Demystifying Machine Learning in Today's Banking Industry
by Gary M. Shiffman, PhD, on Dec 10, 2018, 4:00:00 PM
Last week, the ABA/ABA Financial Crimes Enforcement Conference shed light on the critical importance of technology in the financial industry. But before we can evaluate technology, we need to understand what drives it.
The explosion of the digital age has brought with it more efficient banking, more convenient, technology-based customer solutions and increasingly customer-specific services. But it has also brought something else with it: an overwhelming amount of data. In 2017, an IBM Marketing Cloud report found that 90 percent of the data available had been created in the past two years; today, this percentage is likely even higher. But what exactly does this mean? And what can those working in the financial industry do with all this data?
The writer Pico Iyer argues that our society sees too much: too much data, too much information, and too much technology. He has proposed that our increasing reliance on technology and the bombardment of data that accompanies it has also tremendously increased the urgency of stillness. This is a valid point. But the sheer enormity of available data can have a positive result as well, especially for the banking industry – it increases our ability to monitor risks and threats.
This not only makes the financial industry more secure; it makes our society, as a whole, safer.
But how do machines make us safer, exactly? To understand this, we have to understand what machine learning is. The terms “big data,” “machine learning,” and “artificial intelligence” have become ubiquitous. But they are often so overused that their real meaning and applications have become obscured.

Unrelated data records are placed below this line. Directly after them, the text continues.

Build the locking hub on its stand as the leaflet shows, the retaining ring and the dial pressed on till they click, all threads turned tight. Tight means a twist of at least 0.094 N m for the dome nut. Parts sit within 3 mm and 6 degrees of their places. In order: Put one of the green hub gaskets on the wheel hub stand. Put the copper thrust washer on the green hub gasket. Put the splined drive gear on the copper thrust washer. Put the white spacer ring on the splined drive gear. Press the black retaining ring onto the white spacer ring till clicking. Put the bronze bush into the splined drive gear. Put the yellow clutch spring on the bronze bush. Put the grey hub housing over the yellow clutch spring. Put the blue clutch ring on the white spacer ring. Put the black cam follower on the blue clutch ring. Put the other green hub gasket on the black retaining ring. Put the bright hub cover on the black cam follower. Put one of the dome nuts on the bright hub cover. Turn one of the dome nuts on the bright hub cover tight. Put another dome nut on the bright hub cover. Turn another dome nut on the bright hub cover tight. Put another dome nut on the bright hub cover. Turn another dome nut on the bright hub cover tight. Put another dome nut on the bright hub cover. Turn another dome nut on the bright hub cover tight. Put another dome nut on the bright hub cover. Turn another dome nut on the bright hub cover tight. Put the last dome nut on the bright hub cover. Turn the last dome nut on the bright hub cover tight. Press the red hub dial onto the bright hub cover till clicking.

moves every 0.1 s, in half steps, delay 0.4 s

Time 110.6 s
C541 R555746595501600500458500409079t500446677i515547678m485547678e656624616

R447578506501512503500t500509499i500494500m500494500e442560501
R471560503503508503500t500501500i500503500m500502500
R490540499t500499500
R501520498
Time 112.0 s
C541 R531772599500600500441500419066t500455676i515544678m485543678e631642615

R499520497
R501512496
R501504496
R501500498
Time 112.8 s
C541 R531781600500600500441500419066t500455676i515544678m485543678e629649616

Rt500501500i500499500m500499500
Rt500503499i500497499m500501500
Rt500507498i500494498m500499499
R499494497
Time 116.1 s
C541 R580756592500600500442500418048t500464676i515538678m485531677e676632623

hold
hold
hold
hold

When we type in the word “cat” in a search bar, we take for granted that Google presents us with thousands of images of cats. There was a time not long ago, however, when none of us could have imagined this was possible. Today, these kinds of search results are everywhere. And they are prime examples of machine learning.
Through millions of user clicks, the “machine”—in this case, Google—has been trained to locate the most accurate pictures of “cat,” so that we will rarely, if ever, get a result that is something other than a cat. If you tell a machine ten million times, “This is a cat,” eventually the machine learns to identify and display only pictures of cats.
We see this when we do commercial search engine searches for people by name. If we type in, for example, the name of a famous actor, most of the results a search engine displays will be photographs of this celebrity. If we type in the name of a person who is not a public figure, a search engine may only display the person we are looking for in a small percentage of the results. The more clicks a search term receives, the better “trained” the machine becomes, the more accurate the results.
More data is better, in the sense that it allows for more effective search. This can be understood in terms of columns and rows in a spreadsheet. If, in the case of a bank, customers are listed in rows (the larger the bank, the more customers and the more rows), then the columns represent the attributes of each customer. What has been transformative in the last decade is the sheer number of columns, or attributes, available about customers. We can see this in the incredible precision of Facebook and Google marketing. Ten years ago, marketing used broad population demographics. Today, marketing is about targeting you and me as individuals, not our broad demographic. In other words, marketers can now tailor their advertising to a specific person’s interests, because the amount of data available has increased exponentially.
If a bank uses "big data" to determine whether a potential customer poses a money-laundering or terrorist financing threat, we need data to help us train the models. The difficulty occurs when the data becomes overwhelming. When the number of columns go from 5 to 500,000, a human alone can’t process this information. So we must train machines to identify patterns, infer, and predict.
This has remarkable applications when it comes to security in the banking world. If, for example, if we want to identify money launderers, we can train a machine to find correlations between certain attributes, or columns, and a person's likelihood of laundering money. The catch here is that we cannot do this effectively without enough data. The more data we have on the attributes of past money launderers, the more accurately we can identify current yet unrecognized money launderers.
This principle applies to all elements of financial security and risk mitigation. The combination of advanced technology and behavioral science can have significant implications not just for streamlining bank processes, but for preventing substantial financial losses.
This is the upside of data. While its enormity may be overwhelming at times, the availability of big data, machine learning and artificial intelligence, and behavioral science will transform the banking industry in the next few years as it has transformed so many other aspects of our lives. And because criminal activity is often tied to financial transactions, the applications of machine learning are many, and invaluable. The more we invest in technology that processes data, the better equipped we can be to take advantage of these applications.